2014-05-26 20:09 GMT+02:00 Chris Muller asqueaker@gmail.com:
Hi Dave, as someone who works with large systems in Squeak, I'm always interested in _storage efficiency_ as much as execution efficiency.
DateAndTime, in particular, is a very common domain element with a high potential for there to be many millions of instances in a given domain model.
Apps which have millions of objects with merely a Date attribute can canonicalize them. And, apps which have millions of Time objects can canonicalize them.
But LargeInteger's are not easy to canonicalize (e.g., utcMicroseconds). So a database system with millions of DateAndTime's would have to do _two_ reads for every DateAndTime instance instead of just one today (because SmallIntegers are immediate, while LargeIntegers require their own storage buffer).
One thing I really like about the current implementation of DateAndTime is how it carefully avoids LargeIntegers by having large-grained "platforms" to arrive at the current time. e.g., each 'jdn' is a chunk of (1000000*60*60*24) microseconds.
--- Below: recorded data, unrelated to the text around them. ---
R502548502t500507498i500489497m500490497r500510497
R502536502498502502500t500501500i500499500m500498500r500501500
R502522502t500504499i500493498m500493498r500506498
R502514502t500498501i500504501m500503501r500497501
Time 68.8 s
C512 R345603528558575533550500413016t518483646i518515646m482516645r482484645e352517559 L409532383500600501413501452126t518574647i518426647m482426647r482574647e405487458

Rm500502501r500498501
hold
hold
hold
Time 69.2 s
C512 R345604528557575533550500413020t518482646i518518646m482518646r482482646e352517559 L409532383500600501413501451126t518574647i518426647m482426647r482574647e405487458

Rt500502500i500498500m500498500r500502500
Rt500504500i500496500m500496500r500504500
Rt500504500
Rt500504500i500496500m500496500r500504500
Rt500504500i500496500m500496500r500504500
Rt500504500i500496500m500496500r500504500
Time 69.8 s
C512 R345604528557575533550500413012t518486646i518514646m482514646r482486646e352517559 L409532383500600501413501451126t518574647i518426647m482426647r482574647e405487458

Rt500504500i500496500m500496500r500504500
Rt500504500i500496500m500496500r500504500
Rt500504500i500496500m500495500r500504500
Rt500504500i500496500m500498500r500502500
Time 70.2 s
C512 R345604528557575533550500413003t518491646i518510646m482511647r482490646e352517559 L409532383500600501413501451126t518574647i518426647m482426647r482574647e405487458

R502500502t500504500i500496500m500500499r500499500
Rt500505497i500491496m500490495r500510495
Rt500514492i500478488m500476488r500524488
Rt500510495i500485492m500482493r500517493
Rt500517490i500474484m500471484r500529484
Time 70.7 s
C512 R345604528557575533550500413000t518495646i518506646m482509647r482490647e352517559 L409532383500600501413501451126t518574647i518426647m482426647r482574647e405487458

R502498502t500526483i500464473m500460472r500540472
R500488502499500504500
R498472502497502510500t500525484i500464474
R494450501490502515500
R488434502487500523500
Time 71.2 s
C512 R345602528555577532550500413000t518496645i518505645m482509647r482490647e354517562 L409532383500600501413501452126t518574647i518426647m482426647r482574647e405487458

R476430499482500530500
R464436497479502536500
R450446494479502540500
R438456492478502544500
Your new implementation reflects an increase of 86 BILLION utcMicroseconds for every 1 jdn.
Small, all-in-memory benchmarks may show faster with the LI, but I'm concerned that large-scale apps might be significantly impacted in the opposite way..
Would it be possible to re-optimize this part of the representation while still maintaining internal UTC represenation to solve your concern about daylight-savings?
Thanks.
That's more or less the Pharo path.
On Sun, May 25, 2014 at 12:48 PM, David T. Lewis lewis@mail.msen.com wrote:
I have been working on a variation of class DateAndTime that replaces its instance variables (seconds offset jdn nanos) with two instance
variables,
utcMicroseconds to represent microseconds elapsed since the Posix epoch,
and
localOffsetSeconds to represent the local time zone offset. When
instantiating
the time now, A single call primitiveUtcWithOffset is used to obtain
these
two values atomically as reported by the underlying platform.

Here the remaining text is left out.